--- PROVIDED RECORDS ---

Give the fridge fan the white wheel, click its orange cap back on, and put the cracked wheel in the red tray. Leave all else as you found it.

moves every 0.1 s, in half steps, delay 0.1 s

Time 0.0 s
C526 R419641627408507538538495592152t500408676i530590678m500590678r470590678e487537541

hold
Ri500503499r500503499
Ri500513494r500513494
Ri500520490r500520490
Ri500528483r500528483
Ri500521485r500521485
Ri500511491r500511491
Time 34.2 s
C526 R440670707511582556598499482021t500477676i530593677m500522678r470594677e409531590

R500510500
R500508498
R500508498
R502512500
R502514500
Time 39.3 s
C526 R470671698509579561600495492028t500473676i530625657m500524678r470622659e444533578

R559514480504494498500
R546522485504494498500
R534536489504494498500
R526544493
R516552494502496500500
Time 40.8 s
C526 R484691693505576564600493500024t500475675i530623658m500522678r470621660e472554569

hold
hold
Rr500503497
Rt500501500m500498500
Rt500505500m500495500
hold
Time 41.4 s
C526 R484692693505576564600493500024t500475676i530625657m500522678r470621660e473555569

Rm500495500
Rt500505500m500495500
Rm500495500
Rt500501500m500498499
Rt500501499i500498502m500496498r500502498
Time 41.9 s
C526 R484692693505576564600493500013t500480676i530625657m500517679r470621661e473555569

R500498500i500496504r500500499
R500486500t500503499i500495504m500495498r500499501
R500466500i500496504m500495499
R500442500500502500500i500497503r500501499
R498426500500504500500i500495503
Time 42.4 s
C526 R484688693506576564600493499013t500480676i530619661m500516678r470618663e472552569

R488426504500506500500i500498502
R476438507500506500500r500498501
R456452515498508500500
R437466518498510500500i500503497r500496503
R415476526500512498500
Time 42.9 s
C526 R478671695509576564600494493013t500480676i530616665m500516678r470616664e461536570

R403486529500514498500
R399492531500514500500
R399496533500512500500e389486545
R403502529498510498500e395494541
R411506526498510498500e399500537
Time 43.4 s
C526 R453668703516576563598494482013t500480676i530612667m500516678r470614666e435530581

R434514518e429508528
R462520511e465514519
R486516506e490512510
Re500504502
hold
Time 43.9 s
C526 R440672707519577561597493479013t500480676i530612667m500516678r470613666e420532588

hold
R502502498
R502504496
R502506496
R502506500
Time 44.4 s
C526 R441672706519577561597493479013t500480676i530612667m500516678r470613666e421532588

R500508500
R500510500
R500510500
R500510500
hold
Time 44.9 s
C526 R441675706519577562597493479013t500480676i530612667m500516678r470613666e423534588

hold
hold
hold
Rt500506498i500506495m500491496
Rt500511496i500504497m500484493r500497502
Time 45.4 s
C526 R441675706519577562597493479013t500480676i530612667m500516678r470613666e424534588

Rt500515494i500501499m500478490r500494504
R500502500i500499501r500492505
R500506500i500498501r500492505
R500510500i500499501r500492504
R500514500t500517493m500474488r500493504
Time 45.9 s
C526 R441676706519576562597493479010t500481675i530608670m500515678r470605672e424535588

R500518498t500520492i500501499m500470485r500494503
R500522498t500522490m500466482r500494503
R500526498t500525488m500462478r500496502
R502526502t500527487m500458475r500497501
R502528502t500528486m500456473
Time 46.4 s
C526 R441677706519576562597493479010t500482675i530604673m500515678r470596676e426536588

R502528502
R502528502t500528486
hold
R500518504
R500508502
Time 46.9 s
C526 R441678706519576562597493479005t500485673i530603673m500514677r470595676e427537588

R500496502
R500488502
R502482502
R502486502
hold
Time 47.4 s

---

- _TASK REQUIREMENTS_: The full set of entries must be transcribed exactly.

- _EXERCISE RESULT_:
Give the fridge fan the white wheel, click its orange cap back on, and put the cracked wheel in the red tray. Leave all else as you found it.

moves every 0.1 s, in half steps, delay 0.1 s

Time 0.0 s
C526 R419641627408507538538495592152t500408676i530590678m500590678r470590678e487537541

hold
Ri500503499r500503499
Ri500513494r500513494
Ri500520490r500520490
Ri500528483r500528483
Ri500521485r500521485
Ri500511491r500511491
Time 34.2 s
C526 R440670707511582556598499482021t500477676i530593677m500522678r470594677e409531590

R500510500
R500508498
R500508498
R502512500
R502514500
Time 39.3 s
C526 R470671698509579561600495492028t500473676i530625657m500524678r470622659e444533578

R559514480504494498500
R546522485504494498500
R534536489504494498500
R526544493
R516552494502496500500
Time 40.8 s
C526 R484691693505576564600493500024t500475675i530623658m500522678r470621660e472554569

hold
hold
Rr500503497
Rt500501500m500498500
Rt500505500m500495500
hold
Time 41.4 s
C526 R484692693505576564600493500024t500475676i530625657m500522678r470621660e473555569

Rm500495500
Rt500505500m500495500
Rm500495500
Rt500501500m500498499
Rt500501499i500498502m500496498r500502498
Time 41.9 s
C526 R484692693505576564600493500013t500480676i530625657m500517679r470621661e473555569

R500498500i500496504r500500499
R500486500t500503499i500495504m500495498r500499501
R500466500i500496504m500495499
R500442500500502500500i500497503r500501499
R498426500500504500500i500495503
Time 42.4 s
C526 R484688693506576564600493499013t500480676i530619661m500516678r470618663e472552569

R488426504500506500500i500498502
R476438507500506500500r500498501
R456452515498508500500
R437466518498510500500i500503497r500496503
R415476526500512498500
Time 42.9 s
C526 R478671695509576564600494493013t500480676i530616665m500516678r470616664e461536570

R403486529500514498500
R399492531500514500500
R399496533500512500500e389486545
R403502529498510498500e395494541
R411506526498510498500e399500537
Time 43.4 s
C526 R453668703516576563598494482013t500480676i530612667m500516678r470614666e435530581

R434514518e429508528
R462520511e465514519
R486516506e490512510
Re500504502
hold
Time 43.9 s
C526 R440672707519577561597493479013t500480676i530612667m500516678r470613666e420532588

hold
R502502498
R502504496
R502506496
R502506500
Time 44.4 s
C526 R441672706519577561597493479013t500480676i530612667m500516678r470613666e421532588

R500508500
R500510500
R500510500
R500510500
hold
Time 44.9 s
C526 R441675706519577562597493479013t500480676i530612667m500516678r470613666e423534588

hold
hold
hold
Rt500506498i500506495m500491496
Rt500511496i500504497m500484493r500497502
Time 45.4 s
C526 R441675706519577562597493479013t500480676i530612667m500516678r470613666e424534588

Rt500515494i500501499m500478490r500494504
R500502500i500499501r500492505
R500506500i500498501r500492505
R500510500i500499501r500492504
R500514500t500517493m500474488r500493504
Time 45.9 s
C526 R441676706519576562597493479010t500481675i530608670m500515678r470605672e424535588

R500518498t500520492i500501499m500470485r500494503
R500522498t500522490m500466482r500494503
R500526498t500525488m500462478r500496502
R502526502t500527487m500458475r500497501
R502528502t500528486m500456473
Time 46.4 s
C526 R441677706519576562597493479010t500482675i530604673m500515678r470596676e426536588

R502528502
R502528502t500528486
hold
R500518504
R500508502
Time 46.9 s
C526 R441678706519576562597493479005t500485673i530603673m500514677r470595676e427537588

R500496502
R500488502
R502482502
R502486502
hold
Time 47.4 s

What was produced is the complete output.